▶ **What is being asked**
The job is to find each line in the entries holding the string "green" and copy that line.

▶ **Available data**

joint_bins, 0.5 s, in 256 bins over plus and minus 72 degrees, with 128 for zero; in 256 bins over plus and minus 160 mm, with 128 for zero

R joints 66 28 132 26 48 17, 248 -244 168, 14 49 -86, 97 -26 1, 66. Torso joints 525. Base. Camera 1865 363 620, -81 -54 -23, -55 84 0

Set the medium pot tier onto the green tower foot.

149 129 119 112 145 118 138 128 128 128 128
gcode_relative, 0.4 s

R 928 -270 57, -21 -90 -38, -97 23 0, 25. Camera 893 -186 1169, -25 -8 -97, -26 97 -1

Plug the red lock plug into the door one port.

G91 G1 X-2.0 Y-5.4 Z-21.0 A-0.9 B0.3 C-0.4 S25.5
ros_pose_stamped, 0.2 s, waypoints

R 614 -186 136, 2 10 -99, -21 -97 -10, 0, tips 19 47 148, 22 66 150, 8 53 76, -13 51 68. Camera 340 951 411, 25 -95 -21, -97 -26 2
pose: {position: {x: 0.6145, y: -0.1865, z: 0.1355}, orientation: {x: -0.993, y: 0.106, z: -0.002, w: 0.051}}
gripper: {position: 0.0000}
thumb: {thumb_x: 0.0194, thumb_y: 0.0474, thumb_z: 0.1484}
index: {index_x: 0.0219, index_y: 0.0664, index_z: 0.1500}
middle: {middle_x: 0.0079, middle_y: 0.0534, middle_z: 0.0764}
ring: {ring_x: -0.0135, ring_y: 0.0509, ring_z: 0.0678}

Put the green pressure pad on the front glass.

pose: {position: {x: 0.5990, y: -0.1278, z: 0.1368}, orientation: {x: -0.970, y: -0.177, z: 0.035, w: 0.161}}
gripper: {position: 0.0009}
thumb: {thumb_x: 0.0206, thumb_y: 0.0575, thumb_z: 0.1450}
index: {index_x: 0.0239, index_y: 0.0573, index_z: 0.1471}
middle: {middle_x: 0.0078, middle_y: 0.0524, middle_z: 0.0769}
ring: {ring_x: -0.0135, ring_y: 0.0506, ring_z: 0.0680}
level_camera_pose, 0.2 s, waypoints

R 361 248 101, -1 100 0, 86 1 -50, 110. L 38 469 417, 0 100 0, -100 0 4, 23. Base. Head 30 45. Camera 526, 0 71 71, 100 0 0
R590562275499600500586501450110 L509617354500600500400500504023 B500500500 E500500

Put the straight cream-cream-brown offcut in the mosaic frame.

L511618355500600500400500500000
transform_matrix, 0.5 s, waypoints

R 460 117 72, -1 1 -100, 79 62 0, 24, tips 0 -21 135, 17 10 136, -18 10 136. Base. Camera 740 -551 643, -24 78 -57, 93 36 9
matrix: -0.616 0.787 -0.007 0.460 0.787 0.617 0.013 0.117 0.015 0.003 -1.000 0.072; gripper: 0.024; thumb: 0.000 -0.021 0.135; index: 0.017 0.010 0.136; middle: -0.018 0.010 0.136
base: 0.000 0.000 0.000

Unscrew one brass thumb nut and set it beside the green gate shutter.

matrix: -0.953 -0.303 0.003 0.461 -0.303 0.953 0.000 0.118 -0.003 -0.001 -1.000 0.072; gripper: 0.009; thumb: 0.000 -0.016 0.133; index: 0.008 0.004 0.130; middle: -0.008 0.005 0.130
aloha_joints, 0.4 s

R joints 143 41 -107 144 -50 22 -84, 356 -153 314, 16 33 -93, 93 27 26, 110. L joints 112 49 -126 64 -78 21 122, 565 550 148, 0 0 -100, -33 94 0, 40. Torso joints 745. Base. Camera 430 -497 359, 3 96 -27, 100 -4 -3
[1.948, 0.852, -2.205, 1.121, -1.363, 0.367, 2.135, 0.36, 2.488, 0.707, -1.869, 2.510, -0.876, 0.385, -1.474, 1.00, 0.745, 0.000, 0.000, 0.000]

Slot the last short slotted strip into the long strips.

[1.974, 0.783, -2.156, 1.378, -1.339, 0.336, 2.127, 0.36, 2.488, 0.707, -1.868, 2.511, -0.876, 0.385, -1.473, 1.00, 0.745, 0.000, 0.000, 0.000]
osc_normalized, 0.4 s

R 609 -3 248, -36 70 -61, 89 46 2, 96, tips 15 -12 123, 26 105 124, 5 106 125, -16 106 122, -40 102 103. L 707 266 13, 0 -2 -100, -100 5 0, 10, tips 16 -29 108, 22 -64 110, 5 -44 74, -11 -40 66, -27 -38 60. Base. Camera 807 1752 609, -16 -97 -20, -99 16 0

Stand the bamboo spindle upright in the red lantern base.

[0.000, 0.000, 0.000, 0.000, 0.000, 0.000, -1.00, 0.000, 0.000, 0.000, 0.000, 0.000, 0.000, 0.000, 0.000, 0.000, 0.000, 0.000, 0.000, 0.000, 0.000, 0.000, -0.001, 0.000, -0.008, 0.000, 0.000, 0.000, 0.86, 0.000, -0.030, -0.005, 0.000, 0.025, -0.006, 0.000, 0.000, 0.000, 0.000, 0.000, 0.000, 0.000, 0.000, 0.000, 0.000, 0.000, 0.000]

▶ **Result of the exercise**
Set the medium pot tier onto the green tower foot.
Put the green pressure pad on the front glass.
Unscrew one brass thumb nut and set it beside the green gate shutter.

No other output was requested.